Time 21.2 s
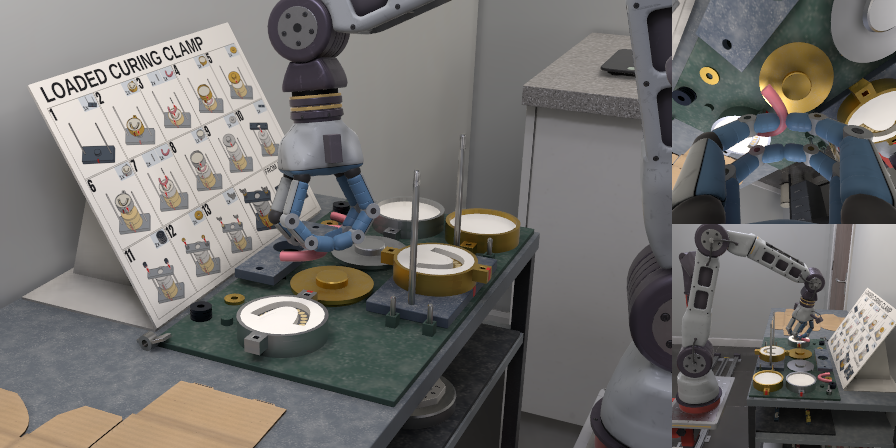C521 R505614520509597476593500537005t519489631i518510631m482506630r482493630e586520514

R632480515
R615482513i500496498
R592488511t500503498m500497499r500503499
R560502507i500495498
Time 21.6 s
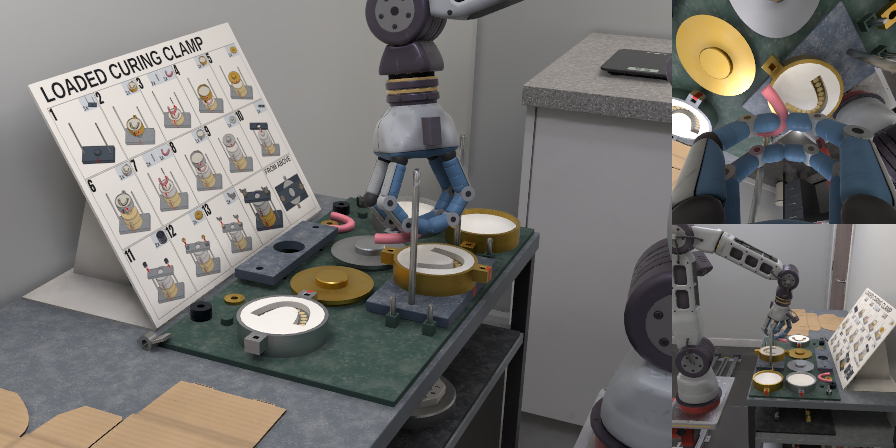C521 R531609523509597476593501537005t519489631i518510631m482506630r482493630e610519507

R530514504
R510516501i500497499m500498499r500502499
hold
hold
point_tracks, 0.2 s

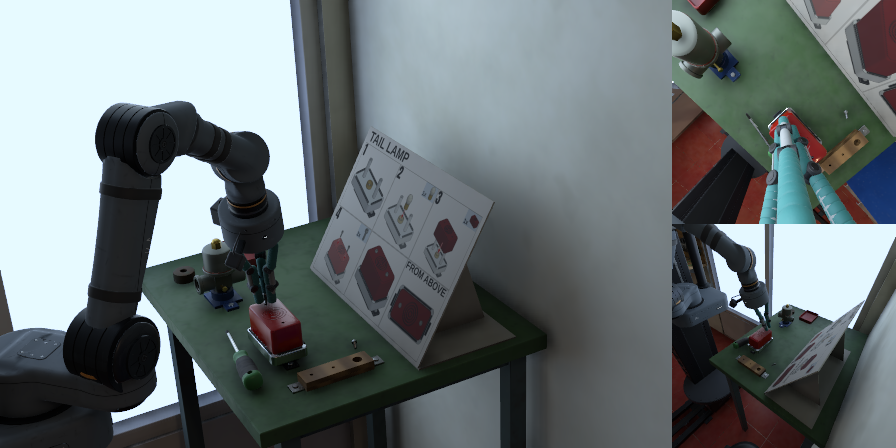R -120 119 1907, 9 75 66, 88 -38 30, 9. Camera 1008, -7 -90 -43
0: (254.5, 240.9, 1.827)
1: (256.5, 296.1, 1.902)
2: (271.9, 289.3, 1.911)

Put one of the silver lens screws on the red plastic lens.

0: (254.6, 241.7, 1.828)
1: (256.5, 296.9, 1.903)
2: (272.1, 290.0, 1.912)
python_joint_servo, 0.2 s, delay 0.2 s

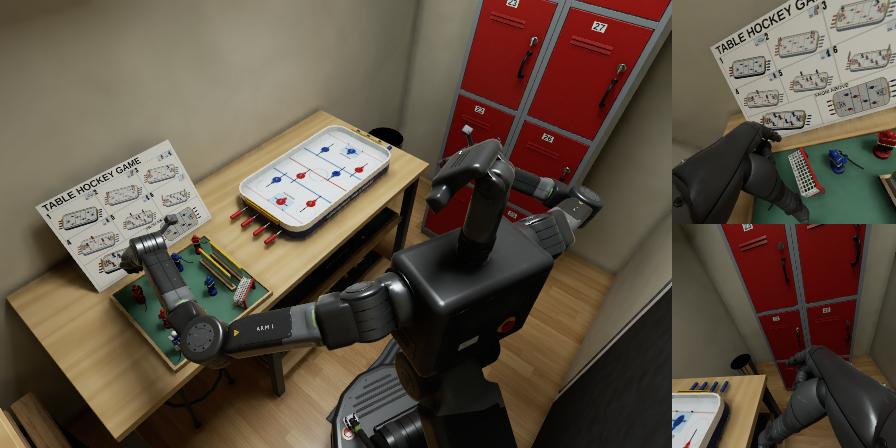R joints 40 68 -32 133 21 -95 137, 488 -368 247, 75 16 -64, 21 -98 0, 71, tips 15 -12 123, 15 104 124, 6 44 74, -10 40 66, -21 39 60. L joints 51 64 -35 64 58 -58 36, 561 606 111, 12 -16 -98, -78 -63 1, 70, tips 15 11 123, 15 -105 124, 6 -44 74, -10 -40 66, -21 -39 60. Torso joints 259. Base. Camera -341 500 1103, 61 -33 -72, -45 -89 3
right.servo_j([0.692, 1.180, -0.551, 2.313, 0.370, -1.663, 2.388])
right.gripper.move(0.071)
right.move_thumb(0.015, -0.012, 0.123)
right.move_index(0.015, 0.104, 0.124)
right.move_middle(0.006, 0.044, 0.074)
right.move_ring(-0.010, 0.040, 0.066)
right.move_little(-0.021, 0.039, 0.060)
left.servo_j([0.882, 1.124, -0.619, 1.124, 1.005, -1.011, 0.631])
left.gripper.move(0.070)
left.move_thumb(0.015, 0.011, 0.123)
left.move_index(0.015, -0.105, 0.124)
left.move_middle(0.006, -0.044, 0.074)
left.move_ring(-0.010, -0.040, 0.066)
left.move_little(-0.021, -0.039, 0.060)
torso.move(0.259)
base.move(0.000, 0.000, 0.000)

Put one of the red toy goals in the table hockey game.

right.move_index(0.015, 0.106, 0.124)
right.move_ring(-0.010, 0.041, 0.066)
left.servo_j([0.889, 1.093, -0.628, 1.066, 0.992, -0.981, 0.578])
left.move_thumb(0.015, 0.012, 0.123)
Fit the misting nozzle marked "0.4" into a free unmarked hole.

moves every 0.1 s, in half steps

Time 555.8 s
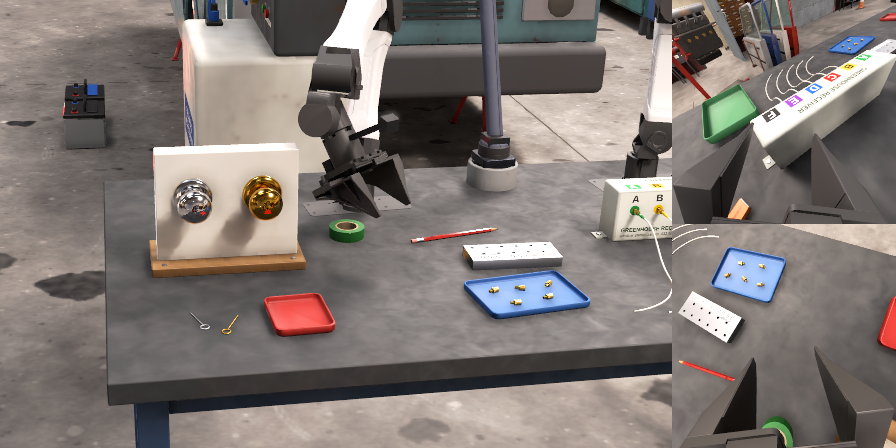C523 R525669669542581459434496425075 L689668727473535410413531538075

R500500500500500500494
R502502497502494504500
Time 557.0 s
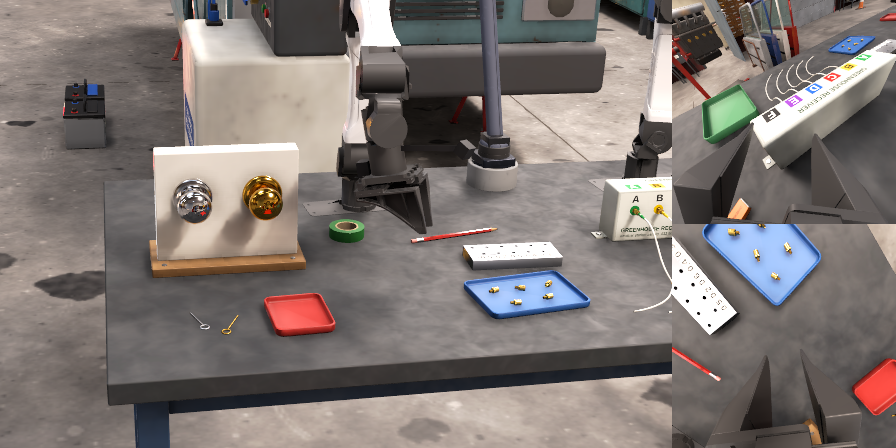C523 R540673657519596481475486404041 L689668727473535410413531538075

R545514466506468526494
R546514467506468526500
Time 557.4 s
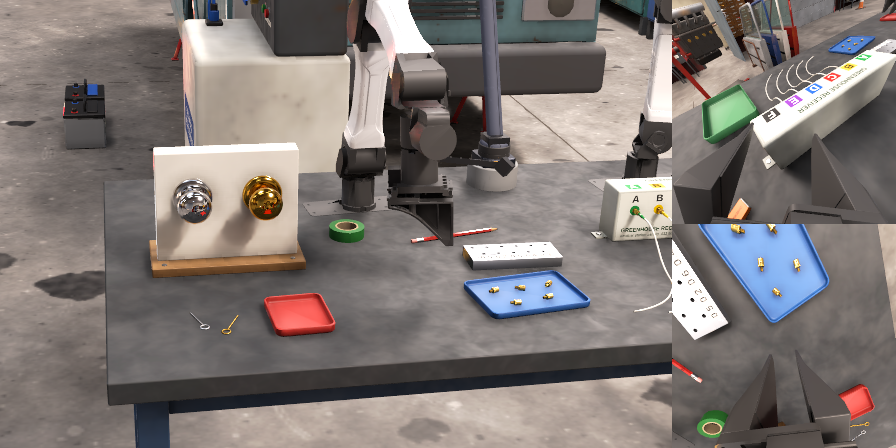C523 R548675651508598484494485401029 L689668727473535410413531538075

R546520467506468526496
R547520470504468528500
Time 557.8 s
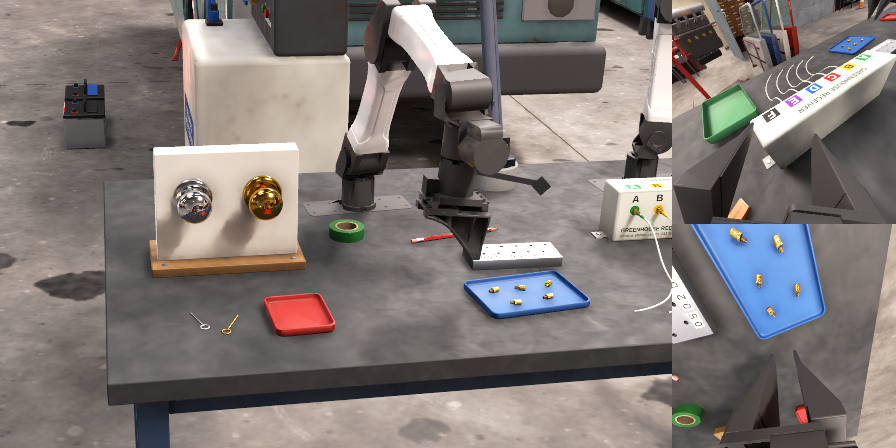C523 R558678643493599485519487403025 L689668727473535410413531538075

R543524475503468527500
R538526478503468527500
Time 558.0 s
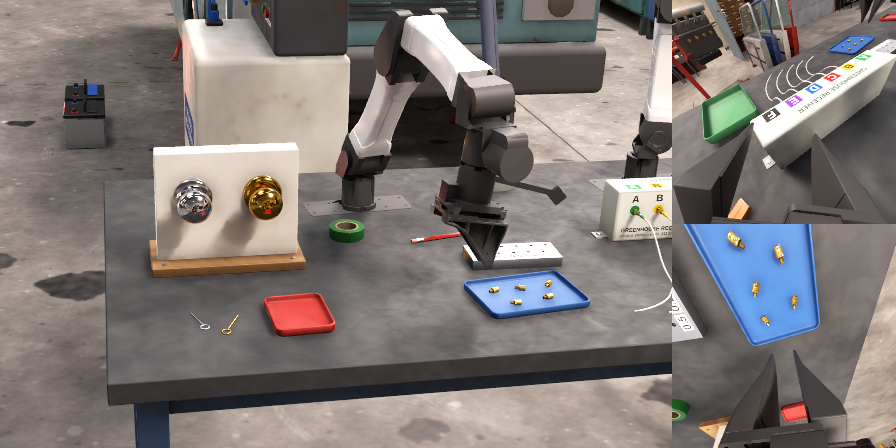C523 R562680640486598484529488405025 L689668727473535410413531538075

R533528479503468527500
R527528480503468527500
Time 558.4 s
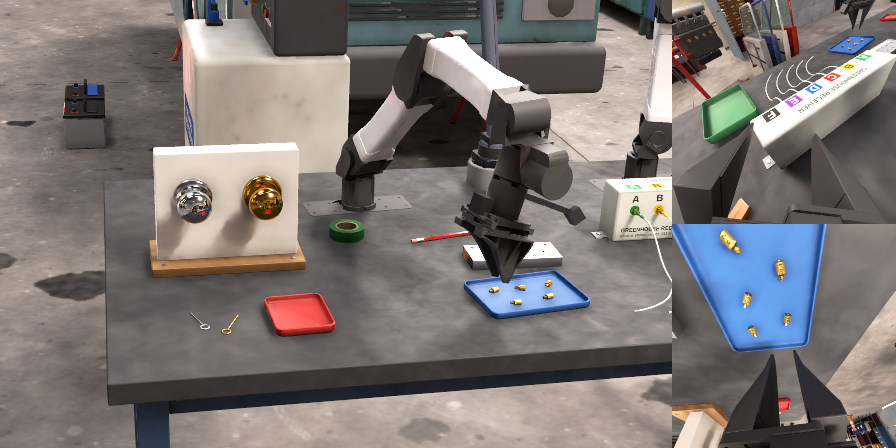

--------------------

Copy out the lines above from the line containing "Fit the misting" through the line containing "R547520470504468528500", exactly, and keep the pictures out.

Fit the misting nozzle marked "0.4" into a free unmarked hole.

moves every 0.1 s, in half steps

Time 555.8 s
C523 R525669669542581459434496425075 L689668727473535410413531538075

R500500500500500500494
R502502497502494504500
Time 557.0 s
C523 R540673657519596481475486404041 L689668727473535410413531538075

R545514466506468526494
R546514467506468526500
Time 557.4 s
C523 R548675651508598484494485401029 L689668727473535410413531538075

R546520467506468526496
R547520470504468528500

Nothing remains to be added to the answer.